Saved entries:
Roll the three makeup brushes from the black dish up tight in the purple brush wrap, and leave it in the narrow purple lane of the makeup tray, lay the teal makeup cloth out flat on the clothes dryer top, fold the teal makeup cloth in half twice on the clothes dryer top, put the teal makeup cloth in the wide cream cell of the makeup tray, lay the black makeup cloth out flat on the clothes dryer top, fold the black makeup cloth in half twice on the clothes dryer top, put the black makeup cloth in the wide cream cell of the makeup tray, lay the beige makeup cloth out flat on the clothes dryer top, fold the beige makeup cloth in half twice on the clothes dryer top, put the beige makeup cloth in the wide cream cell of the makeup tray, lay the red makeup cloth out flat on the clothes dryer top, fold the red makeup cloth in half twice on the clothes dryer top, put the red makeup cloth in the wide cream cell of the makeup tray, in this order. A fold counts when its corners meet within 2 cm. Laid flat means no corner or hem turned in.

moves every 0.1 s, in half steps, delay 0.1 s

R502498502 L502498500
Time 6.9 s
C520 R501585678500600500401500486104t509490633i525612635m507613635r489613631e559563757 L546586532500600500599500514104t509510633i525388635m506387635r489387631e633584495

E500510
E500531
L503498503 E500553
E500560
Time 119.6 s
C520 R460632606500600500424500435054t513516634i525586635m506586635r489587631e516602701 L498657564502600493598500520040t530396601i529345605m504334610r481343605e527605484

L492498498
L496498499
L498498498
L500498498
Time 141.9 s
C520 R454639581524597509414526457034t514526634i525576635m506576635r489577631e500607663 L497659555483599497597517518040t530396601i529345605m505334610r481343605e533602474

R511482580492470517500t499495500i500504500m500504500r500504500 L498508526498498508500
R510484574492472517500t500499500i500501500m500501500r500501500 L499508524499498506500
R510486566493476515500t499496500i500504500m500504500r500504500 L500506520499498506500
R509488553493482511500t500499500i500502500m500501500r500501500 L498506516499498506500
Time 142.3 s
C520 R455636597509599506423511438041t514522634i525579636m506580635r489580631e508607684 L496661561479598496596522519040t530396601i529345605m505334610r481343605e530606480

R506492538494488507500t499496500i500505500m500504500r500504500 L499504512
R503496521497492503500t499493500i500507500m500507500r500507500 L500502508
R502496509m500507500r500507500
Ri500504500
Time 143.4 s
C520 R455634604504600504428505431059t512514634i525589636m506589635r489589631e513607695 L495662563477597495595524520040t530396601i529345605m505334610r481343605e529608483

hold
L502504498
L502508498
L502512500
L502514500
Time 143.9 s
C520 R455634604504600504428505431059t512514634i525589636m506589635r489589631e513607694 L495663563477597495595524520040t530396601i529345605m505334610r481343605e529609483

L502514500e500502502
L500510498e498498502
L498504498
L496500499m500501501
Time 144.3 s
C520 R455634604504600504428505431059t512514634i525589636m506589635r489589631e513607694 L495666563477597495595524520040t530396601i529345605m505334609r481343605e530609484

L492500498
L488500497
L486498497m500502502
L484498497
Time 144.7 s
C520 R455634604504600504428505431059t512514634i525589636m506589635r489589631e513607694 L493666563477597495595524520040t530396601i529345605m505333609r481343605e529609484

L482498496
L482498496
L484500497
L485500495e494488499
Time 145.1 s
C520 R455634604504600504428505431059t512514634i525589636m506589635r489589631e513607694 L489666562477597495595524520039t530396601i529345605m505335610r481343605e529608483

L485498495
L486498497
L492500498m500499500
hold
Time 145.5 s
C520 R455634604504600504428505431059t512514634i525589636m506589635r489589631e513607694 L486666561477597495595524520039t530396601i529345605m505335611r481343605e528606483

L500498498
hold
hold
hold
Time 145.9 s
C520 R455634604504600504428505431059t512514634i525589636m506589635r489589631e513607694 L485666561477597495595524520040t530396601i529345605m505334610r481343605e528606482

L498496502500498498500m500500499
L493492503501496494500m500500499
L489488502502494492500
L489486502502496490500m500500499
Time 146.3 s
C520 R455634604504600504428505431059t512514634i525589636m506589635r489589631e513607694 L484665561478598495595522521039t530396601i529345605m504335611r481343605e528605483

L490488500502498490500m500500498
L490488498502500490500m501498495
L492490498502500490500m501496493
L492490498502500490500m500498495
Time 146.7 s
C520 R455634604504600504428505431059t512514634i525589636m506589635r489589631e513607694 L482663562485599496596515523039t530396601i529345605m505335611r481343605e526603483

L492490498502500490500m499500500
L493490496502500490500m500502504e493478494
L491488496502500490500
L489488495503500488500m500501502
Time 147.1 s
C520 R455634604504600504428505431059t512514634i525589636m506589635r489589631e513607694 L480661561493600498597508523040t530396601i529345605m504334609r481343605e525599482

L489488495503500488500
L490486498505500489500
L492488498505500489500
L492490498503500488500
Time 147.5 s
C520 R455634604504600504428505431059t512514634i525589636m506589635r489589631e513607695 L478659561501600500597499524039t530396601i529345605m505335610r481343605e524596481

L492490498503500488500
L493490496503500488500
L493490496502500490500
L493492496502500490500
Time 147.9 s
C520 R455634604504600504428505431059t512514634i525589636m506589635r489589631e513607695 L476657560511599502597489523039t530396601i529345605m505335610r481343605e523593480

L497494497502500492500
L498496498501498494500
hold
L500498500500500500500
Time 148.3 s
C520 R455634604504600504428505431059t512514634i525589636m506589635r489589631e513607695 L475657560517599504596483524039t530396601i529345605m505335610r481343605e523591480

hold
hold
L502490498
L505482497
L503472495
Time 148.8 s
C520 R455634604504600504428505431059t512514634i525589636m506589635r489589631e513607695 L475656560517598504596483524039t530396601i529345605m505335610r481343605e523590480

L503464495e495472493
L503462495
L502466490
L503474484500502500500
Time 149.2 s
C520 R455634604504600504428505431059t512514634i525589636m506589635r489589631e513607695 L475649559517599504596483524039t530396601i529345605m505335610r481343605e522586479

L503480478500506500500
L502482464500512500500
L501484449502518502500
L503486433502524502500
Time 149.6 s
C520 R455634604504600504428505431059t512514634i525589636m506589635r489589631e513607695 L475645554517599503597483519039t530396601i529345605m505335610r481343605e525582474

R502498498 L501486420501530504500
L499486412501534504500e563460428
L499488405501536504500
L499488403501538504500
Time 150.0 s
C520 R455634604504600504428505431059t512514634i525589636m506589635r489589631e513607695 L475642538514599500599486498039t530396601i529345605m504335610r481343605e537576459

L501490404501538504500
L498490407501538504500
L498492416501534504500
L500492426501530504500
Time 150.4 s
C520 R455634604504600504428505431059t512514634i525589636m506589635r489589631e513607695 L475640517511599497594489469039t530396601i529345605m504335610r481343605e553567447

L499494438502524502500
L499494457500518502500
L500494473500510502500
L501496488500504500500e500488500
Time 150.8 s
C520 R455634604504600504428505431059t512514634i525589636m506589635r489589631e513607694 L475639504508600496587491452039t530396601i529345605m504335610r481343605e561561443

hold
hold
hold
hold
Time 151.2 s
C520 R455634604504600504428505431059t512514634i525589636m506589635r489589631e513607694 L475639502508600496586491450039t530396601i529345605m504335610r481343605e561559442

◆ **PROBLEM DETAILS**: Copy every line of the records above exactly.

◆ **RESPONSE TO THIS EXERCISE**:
Roll the three makeup brushes from the black dish up tight in the purple brush wrap, and leave it in the narrow purple lane of the makeup tray, lay the teal makeup cloth out flat on the clothes dryer top, fold the teal makeup cloth in half twice on the clothes dryer top, put the teal makeup cloth in the wide cream cell of the makeup tray, lay the black makeup cloth out flat on the clothes dryer top, fold the black makeup cloth in half twice on the clothes dryer top, put the black makeup cloth in the wide cream cell of the makeup tray, lay the beige makeup cloth out flat on the clothes dryer top, fold the beige makeup cloth in half twice on the clothes dryer top, put the beige makeup cloth in the wide cream cell of the makeup tray, lay the red makeup cloth out flat on the clothes dryer top, fold the red makeup cloth in half twice on the clothes dryer top, put the red makeup cloth in the wide cream cell of the makeup tray, in this order. A fold counts when its corners meet within 2 cm. Laid flat means no corner or hem turned in.

moves every 0.1 s, in half steps, delay 0.1 s

R502498502 L502498500
Time 6.9 s
C520 R501585678500600500401500486104t509490633i525612635m507613635r489613631e559563757 L546586532500600500599500514104t509510633i525388635m506387635r489387631e633584495

E500510
E500531
L503498503 E500553
E500560
Time 119.6 s
C520 R460632606500600500424500435054t513516634i525586635m506586635r489587631e516602701 L498657564502600493598500520040t530396601i529345605m504334610r481343605e527605484

L492498498
L496498499
L498498498
L500498498
Time 141.9 s
C520 R454639581524597509414526457034t514526634i525576635m506576635r489577631e500607663 L497659555483599497597517518040t530396601i529345605m505334610r481343605e533602474

R511482580492470517500t499495500i500504500m500504500r500504500 L498508526498498508500
R510484574492472517500t500499500i500501500m500501500r500501500 L499508524499498506500
R510486566493476515500t499496500i500504500m500504500r500504500 L500506520499498506500
R509488553493482511500t500499500i500502500m500501500r500501500 L498506516499498506500
Time 142.3 s
C520 R455636597509599506423511438041t514522634i525579636m506580635r489580631e508607684 L496661561479598496596522519040t530396601i529345605m505334610r481343605e530606480

R506492538494488507500t499496500i500505500m500504500r500504500 L499504512
R503496521497492503500t499493500i500507500m500507500r500507500 L500502508
R502496509m500507500r500507500
Ri500504500
Time 143.4 s
C520 R455634604504600504428505431059t512514634i525589636m506589635r489589631e513607695 L495662563477597495595524520040t530396601i529345605m505334610r481343605e529608483

hold
L502504498
L502508498
L502512500
L502514500
Time 143.9 s
C520 R455634604504600504428505431059t512514634i525589636m506589635r489589631e513607694 L495663563477597495595524520040t530396601i529345605m505334610r481343605e529609483

L502514500e500502502
L500510498e498498502
L498504498
L496500499m500501501
Time 144.3 s
C520 R455634604504600504428505431059t512514634i525589636m506589635r489589631e513607694 L495666563477597495595524520040t530396601i529345605m505334609r481343605e530609484

L492500498
L488500497
L486498497m500502502
L484498497
Time 144.7 s
C520 R455634604504600504428505431059t512514634i525589636m506589635r489589631e513607694 L493666563477597495595524520040t530396601i529345605m505333609r481343605e529609484

L482498496
L482498496
L484500497
L485500495e494488499
Time 145.1 s
C520 R455634604504600504428505431059t512514634i525589636m506589635r489589631e513607694 L489666562477597495595524520039t530396601i529345605m505335610r481343605e529608483

L485498495
L486498497
L492500498m500499500
hold
Time 145.5 s
C520 R455634604504600504428505431059t512514634i525589636m506589635r489589631e513607694 L486666561477597495595524520039t530396601i529345605m505335611r481343605e528606483

L500498498
hold
hold
hold
Time 145.9 s
C520 R455634604504600504428505431059t512514634i525589636m506589635r489589631e513607694 L485666561477597495595524520040t530396601i529345605m505334610r481343605e528606482

L498496502500498498500m500500499
L493492503501496494500m500500499
L489488502502494492500
L489486502502496490500m500500499
Time 146.3 s
C520 R455634604504600504428505431059t512514634i525589636m506589635r489589631e513607694 L484665561478598495595522521039t530396601i529345605m504335611r481343605e528605483

L490488500502498490500m500500498
L490488498502500490500m501498495
L492490498502500490500m501496493
L492490498502500490500m500498495
Time 146.7 s
C520 R455634604504600504428505431059t512514634i525589636m506589635r489589631e513607694 L482663562485599496596515523039t530396601i529345605m505335611r481343605e526603483

L492490498502500490500m499500500
L493490496502500490500m500502504e493478494
L491488496502500490500
L489488495503500488500m500501502
Time 147.1 s
C520 R455634604504600504428505431059t512514634i525589636m506589635r489589631e513607694 L480661561493600498597508523040t530396601i529345605m504334609r481343605e525599482

L489488495503500488500
L490486498505500489500
L492488498505500489500
L492490498503500488500
Time 147.5 s
C520 R455634604504600504428505431059t512514634i525589636m506589635r489589631e513607695 L478659561501600500597499524039t530396601i529345605m505335610r481343605e524596481

L492490498503500488500
L493490496503500488500
L493490496502500490500
L493492496502500490500
Time 147.9 s
C520 R455634604504600504428505431059t512514634i525589636m506589635r489589631e513607695 L476657560511599502597489523039t530396601i529345605m505335610r481343605e523593480

L497494497502500492500
L498496498501498494500
hold
L500498500500500500500
Time 148.3 s
C520 R455634604504600504428505431059t512514634i525589636m506589635r489589631e513607695 L475657560517599504596483524039t530396601i529345605m505335610r481343605e523591480

hold
hold
L502490498
L505482497
L503472495
Time 148.8 s
C520 R455634604504600504428505431059t512514634i525589636m506589635r489589631e513607695 L475656560517598504596483524039t530396601i529345605m505335610r481343605e523590480

L503464495e495472493
L503462495
L502466490
L503474484500502500500
Time 149.2 s
C520 R455634604504600504428505431059t512514634i525589636m506589635r489589631e513607695 L475649559517599504596483524039t530396601i529345605m505335610r481343605e522586479

L503480478500506500500
L502482464500512500500
L501484449502518502500
L503486433502524502500
Time 149.6 s
C520 R455634604504600504428505431059t512514634i525589636m506589635r489589631e513607695 L475645554517599503597483519039t530396601i529345605m505335610r481343605e525582474

R502498498 L501486420501530504500
L499486412501534504500e563460428
L499488405501536504500
L499488403501538504500
Time 150.0 s
C520 R455634604504600504428505431059t512514634i525589636m506589635r489589631e513607695 L475642538514599500599486498039t530396601i529345605m504335610r481343605e537576459

L501490404501538504500
L498490407501538504500
L498492416501534504500
L500492426501530504500
Time 150.4 s
C520 R455634604504600504428505431059t512514634i525589636m506589635r489589631e513607695 L475640517511599497594489469039t530396601i529345605m504335610r481343605e553567447

L499494438502524502500
L499494457500518502500
L500494473500510502500
L501496488500504500500e500488500
Time 150.8 s
C520 R455634604504600504428505431059t512514634i525589636m506589635r489589631e513607694 L475639504508600496587491452039t530396601i529345605m504335610r481343605e561561443

hold
hold
hold
hold
Time 151.2 s
C520 R455634604504600504428505431059t512514634i525589636m506589635r489589631e513607694 L475639502508600496586491450039t530396601i529345605m504335610r481343605e561559442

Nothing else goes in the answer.